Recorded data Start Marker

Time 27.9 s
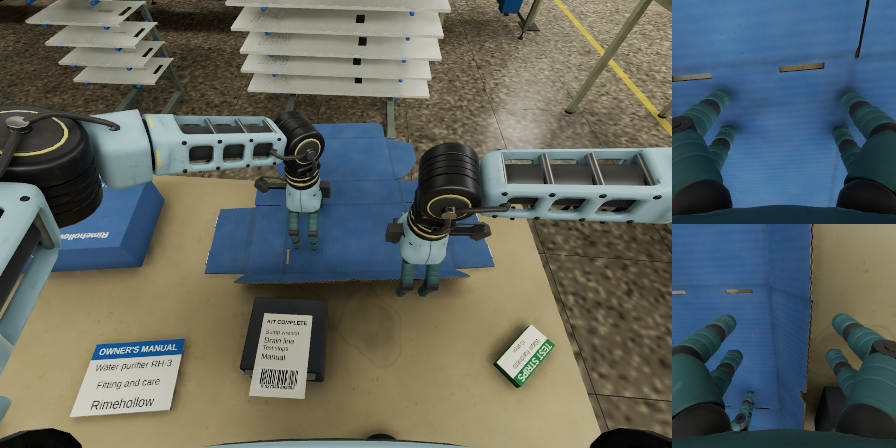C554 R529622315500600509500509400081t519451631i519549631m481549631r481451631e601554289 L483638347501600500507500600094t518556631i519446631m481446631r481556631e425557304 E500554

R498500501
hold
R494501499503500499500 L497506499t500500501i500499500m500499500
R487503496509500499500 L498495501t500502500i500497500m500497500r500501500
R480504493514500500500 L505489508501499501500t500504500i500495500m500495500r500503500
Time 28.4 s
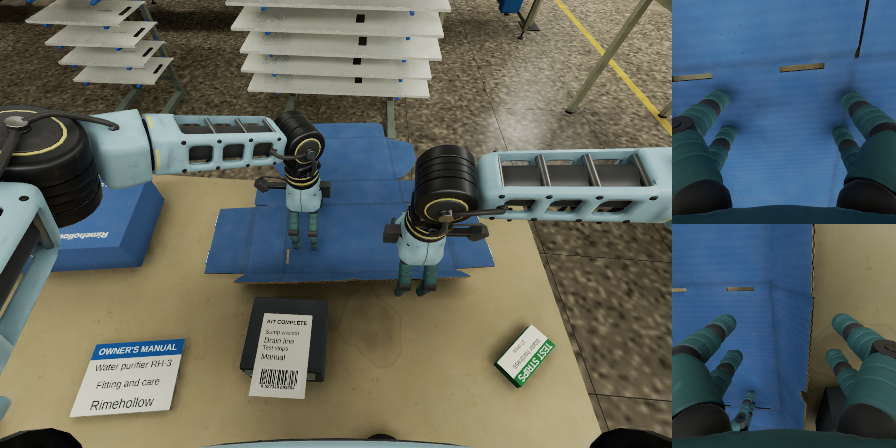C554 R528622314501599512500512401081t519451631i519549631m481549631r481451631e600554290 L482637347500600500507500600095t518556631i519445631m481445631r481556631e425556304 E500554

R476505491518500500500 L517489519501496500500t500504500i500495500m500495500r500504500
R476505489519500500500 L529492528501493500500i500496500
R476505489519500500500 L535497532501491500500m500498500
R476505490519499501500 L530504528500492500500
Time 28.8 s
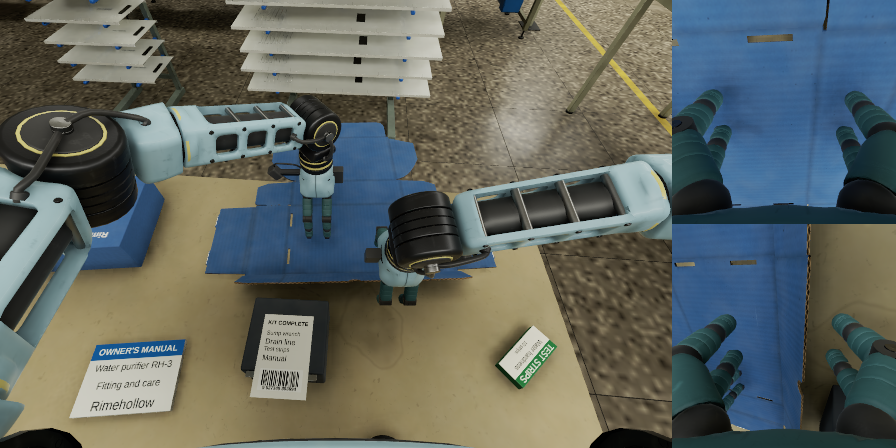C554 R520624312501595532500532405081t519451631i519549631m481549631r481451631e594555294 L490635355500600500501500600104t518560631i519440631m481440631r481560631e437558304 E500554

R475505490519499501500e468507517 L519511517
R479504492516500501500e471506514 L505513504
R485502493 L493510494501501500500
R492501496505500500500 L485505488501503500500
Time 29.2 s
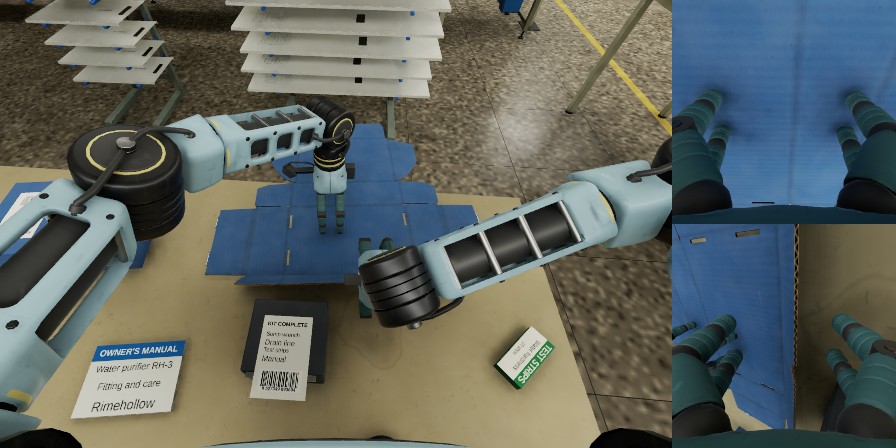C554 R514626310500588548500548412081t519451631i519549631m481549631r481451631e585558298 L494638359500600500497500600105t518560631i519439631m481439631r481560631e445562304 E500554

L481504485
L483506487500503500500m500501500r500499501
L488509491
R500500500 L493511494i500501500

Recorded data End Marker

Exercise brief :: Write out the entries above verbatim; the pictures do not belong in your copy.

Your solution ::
Time 27.9 s
C554 R529622315500600509500509400081t519451631i519549631m481549631r481451631e601554289 L483638347501600500507500600094t518556631i519446631m481446631r481556631e425557304 E500554

R498500501
hold
R494501499503500499500 L497506499t500500501i500499500m500499500
R487503496509500499500 L498495501t500502500i500497500m500497500r500501500
R480504493514500500500 L505489508501499501500t500504500i500495500m500495500r500503500
Time 28.4 s
C554 R528622314501599512500512401081t519451631i519549631m481549631r481451631e600554290 L482637347500600500507500600095t518556631i519445631m481445631r481556631e425556304 E500554

R476505491518500500500 L517489519501496500500t500504500i500495500m500495500r500504500
R476505489519500500500 L529492528501493500500i500496500
R476505489519500500500 L535497532501491500500m500498500
R476505490519499501500 L530504528500492500500
Time 28.8 s
C554 R520624312501595532500532405081t519451631i519549631m481549631r481451631e594555294 L490635355500600500501500600104t518560631i519440631m481440631r481560631e437558304 E500554

R475505490519499501500e468507517 L519511517
R479504492516500501500e471506514 L505513504
R485502493 L493510494501501500500
R492501496505500500500 L485505488501503500500
Time 29.2 s
C554 R514626310500588548500548412081t519451631i519549631m481549631r481451631e585558298 L494638359500600500497500600105t518560631i519439631m481439631r481560631e445562304 E500554

L481504485
L483506487500503500500m500501500r500499501
L488509491
R500500500 L493511494i500501500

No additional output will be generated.